Mosaicism is a condition where a person has two or more genetically distinct cell populations originating from a single fertilized egg. Much like a mosaic artwork is composed of many different colored tiles to create a single image, the human body can be composed of genetically different cells. For instance, some cells in the body might have the standard 46 chromosomes, while others could have 47.
The Cellular Origins of Mosaicism
The development of mosaicism is not an inherited trait but the result of a random error during cell division very early in an embryo’s growth. This event happens during mitosis, as the initial fertilized egg, or zygote, begins to divide and a mistake causes chromosomes to distribute unevenly into the new cells. The genetic mutation arises spontaneously in one of the dividing cells as the embryo develops. This single altered cell then continues to divide, creating a lineage of cells that carry the mutation, while other cells in the body remain genetically typical.
Somatic and Germline Mosaicism
Mosaicism is broadly categorized into two main types based on which cells in the body are affected: somatic and germline. This distinction determines whether the genetic variation can be passed on to the next generation. It also influences how the condition might affect an individual’s own health.

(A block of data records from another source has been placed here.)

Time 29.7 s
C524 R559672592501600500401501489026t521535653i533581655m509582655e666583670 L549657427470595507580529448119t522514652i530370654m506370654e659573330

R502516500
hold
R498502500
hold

Somatic mosaicism involves genetic changes present in the body’s cells (the soma) but absent from the reproductive cells (egg or sperm). These mutations can affect any tissue, such as the skin, brain, or blood. Because the genetic alteration is not in the germ cells, a person with somatic mosaicism will not pass the trait to their children. The effects of somatic mosaicism depend on which organ or tissue systems contain the altered cells.

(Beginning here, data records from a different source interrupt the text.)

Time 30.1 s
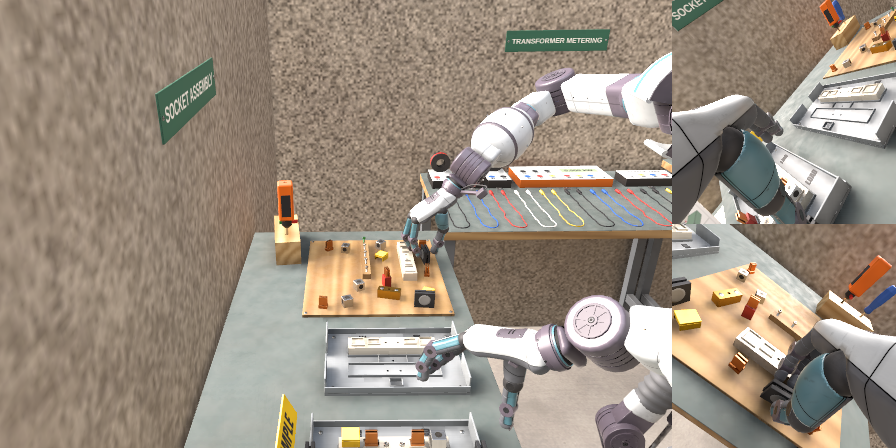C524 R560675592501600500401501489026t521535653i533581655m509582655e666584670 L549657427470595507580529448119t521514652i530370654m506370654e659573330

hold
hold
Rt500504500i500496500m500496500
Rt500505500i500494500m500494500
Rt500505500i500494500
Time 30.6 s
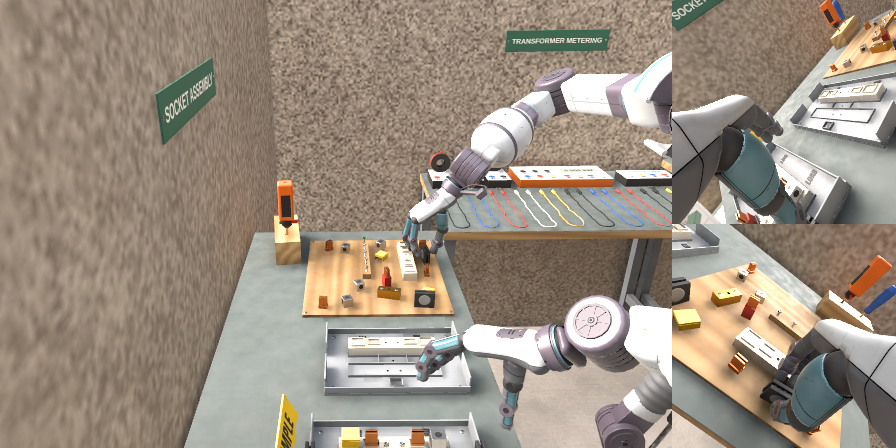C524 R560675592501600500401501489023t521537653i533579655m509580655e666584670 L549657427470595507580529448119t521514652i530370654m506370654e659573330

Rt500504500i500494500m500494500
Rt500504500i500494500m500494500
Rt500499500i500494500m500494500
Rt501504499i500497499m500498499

In contrast, germline mosaicism, sometimes called gonadal mosaicism, is confined to the genetic material of the reproductive cells. The parent who carries the germline mutation is often unaffected and may be unaware of it, as the mutation is not in their other body cells. However, they can pass the genetic variant to their offspring, who may then have the condition in all of their cells (a constitutional mutation) and could be significantly affected.
Health and Developmental Implications
The impact of mosaicism on a person’s health and development exists on a wide spectrum, ranging from no noticeable effects to significant medical conditions. The severity and nature of these effects are determined by a combination of three factors: the specific gene or chromosome that is altered, the percentage of cells that carry the mutation, and which specific tissues or organs are affected.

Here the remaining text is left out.